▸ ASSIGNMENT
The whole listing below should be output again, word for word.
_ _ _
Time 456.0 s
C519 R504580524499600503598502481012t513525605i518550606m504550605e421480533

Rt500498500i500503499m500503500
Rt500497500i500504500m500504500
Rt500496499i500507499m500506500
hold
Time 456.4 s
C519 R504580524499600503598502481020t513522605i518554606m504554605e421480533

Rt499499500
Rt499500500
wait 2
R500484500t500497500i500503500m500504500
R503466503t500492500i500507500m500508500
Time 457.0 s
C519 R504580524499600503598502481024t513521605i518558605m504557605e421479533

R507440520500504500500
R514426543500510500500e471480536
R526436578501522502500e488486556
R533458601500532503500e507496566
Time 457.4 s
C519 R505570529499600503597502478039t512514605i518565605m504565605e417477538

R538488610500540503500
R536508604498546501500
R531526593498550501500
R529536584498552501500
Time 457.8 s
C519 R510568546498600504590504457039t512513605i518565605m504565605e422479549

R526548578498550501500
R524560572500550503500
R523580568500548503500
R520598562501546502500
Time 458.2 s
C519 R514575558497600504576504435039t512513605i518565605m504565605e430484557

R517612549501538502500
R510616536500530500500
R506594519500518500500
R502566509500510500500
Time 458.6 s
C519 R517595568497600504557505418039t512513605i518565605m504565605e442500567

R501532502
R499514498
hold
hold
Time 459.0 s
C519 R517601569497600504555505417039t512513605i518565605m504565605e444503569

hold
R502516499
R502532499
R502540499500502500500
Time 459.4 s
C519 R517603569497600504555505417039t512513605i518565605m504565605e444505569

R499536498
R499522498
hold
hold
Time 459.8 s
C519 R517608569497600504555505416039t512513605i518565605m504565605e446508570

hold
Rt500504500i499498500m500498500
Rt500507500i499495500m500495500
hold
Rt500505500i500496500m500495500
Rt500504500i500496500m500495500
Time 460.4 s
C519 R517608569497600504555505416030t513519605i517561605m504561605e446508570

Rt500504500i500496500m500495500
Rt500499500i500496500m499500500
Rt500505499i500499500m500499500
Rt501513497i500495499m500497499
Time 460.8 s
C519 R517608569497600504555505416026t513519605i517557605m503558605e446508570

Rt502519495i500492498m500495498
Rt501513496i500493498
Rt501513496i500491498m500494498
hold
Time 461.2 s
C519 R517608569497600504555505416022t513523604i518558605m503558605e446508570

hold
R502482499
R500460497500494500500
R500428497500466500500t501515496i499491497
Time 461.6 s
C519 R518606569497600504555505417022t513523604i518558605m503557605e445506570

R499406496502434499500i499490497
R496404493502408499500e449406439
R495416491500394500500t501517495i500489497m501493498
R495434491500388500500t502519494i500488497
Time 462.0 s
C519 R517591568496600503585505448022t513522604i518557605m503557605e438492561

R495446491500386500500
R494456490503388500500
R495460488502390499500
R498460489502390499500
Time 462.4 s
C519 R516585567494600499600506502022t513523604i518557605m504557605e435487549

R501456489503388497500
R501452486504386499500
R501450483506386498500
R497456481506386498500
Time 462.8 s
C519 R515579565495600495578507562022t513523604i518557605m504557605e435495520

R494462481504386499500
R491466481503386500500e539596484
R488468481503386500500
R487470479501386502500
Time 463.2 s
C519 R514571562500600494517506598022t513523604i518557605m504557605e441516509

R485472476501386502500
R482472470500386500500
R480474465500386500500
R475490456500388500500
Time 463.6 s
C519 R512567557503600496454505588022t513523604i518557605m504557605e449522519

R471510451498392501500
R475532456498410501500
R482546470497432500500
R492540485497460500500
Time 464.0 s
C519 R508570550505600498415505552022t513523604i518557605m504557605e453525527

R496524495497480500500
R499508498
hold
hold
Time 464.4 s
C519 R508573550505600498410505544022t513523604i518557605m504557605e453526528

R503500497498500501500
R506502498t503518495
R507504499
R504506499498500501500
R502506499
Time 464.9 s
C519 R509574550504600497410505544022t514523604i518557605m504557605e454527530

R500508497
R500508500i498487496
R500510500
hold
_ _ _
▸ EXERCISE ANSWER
Time 456.0 s
C519 R504580524499600503598502481012t513525605i518550606m504550605e421480533

Rt500498500i500503499m500503500
Rt500497500i500504500m500504500
Rt500496499i500507499m500506500
hold
Time 456.4 s
C519 R504580524499600503598502481020t513522605i518554606m504554605e421480533

Rt499499500
Rt499500500
wait 2
R500484500t500497500i500503500m500504500
R503466503t500492500i500507500m500508500
Time 457.0 s
C519 R504580524499600503598502481024t513521605i518558605m504557605e421479533

R507440520500504500500
R514426543500510500500e471480536
R526436578501522502500e488486556
R533458601500532503500e507496566
Time 457.4 s
C519 R505570529499600503597502478039t512514605i518565605m504565605e417477538

R538488610500540503500
R536508604498546501500
R531526593498550501500
R529536584498552501500
Time 457.8 s
C519 R510568546498600504590504457039t512513605i518565605m504565605e422479549

R526548578498550501500
R524560572500550503500
R523580568500548503500
R520598562501546502500
Time 458.2 s
C519 R514575558497600504576504435039t512513605i518565605m504565605e430484557

R517612549501538502500
R510616536500530500500
R506594519500518500500
R502566509500510500500
Time 458.6 s
C519 R517595568497600504557505418039t512513605i518565605m504565605e442500567

R501532502
R499514498
hold
hold
Time 459.0 s
C519 R517601569497600504555505417039t512513605i518565605m504565605e444503569

hold
R502516499
R502532499
R502540499500502500500
Time 459.4 s
C519 R517603569497600504555505417039t512513605i518565605m504565605e444505569

R499536498
R499522498
hold
hold
Time 459.8 s
C519 R517608569497600504555505416039t512513605i518565605m504565605e446508570

hold
Rt500504500i499498500m500498500
Rt500507500i499495500m500495500
hold
Rt500505500i500496500m500495500
Rt500504500i500496500m500495500
Time 460.4 s
C519 R517608569497600504555505416030t513519605i517561605m504561605e446508570

Rt500504500i500496500m500495500
Rt500499500i500496500m499500500
Rt500505499i500499500m500499500
Rt501513497i500495499m500497499
Time 460.8 s
C519 R517608569497600504555505416026t513519605i517557605m503558605e446508570

Rt502519495i500492498m500495498
Rt501513496i500493498
Rt501513496i500491498m500494498
hold
Time 461.2 s
C519 R517608569497600504555505416022t513523604i518558605m503558605e446508570

hold
R502482499
R500460497500494500500
R500428497500466500500t501515496i499491497
Time 461.6 s
C519 R518606569497600504555505417022t513523604i518558605m503557605e445506570

R499406496502434499500i499490497
R496404493502408499500e449406439
R495416491500394500500t501517495i500489497m501493498
R495434491500388500500t502519494i500488497
Time 462.0 s
C519 R517591568496600503585505448022t513522604i518557605m503557605e438492561

R495446491500386500500
R494456490503388500500
R495460488502390499500
R498460489502390499500
Time 462.4 s
C519 R516585567494600499600506502022t513523604i518557605m504557605e435487549

R501456489503388497500
R501452486504386499500
R501450483506386498500
R497456481506386498500
Time 462.8 s
C519 R515579565495600495578507562022t513523604i518557605m504557605e435495520

R494462481504386499500
R491466481503386500500e539596484
R488468481503386500500
R487470479501386502500
Time 463.2 s
C519 R514571562500600494517506598022t513523604i518557605m504557605e441516509

R485472476501386502500
R482472470500386500500
R480474465500386500500
R475490456500388500500
Time 463.6 s
C519 R512567557503600496454505588022t513523604i518557605m504557605e449522519

R471510451498392501500
R475532456498410501500
R482546470497432500500
R492540485497460500500
Time 464.0 s
C519 R508570550505600498415505552022t513523604i518557605m504557605e453525527

R496524495497480500500
R499508498
hold
hold
Time 464.4 s
C519 R508573550505600498410505544022t513523604i518557605m504557605e453526528

R503500497498500501500
R506502498t503518495
R507504499
R504506499498500501500
R502506499
Time 464.9 s
C519 R509574550504600497410505544022t514523604i518557605m504557605e454527530

R500508497
R500508500i498487496
R500510500
hold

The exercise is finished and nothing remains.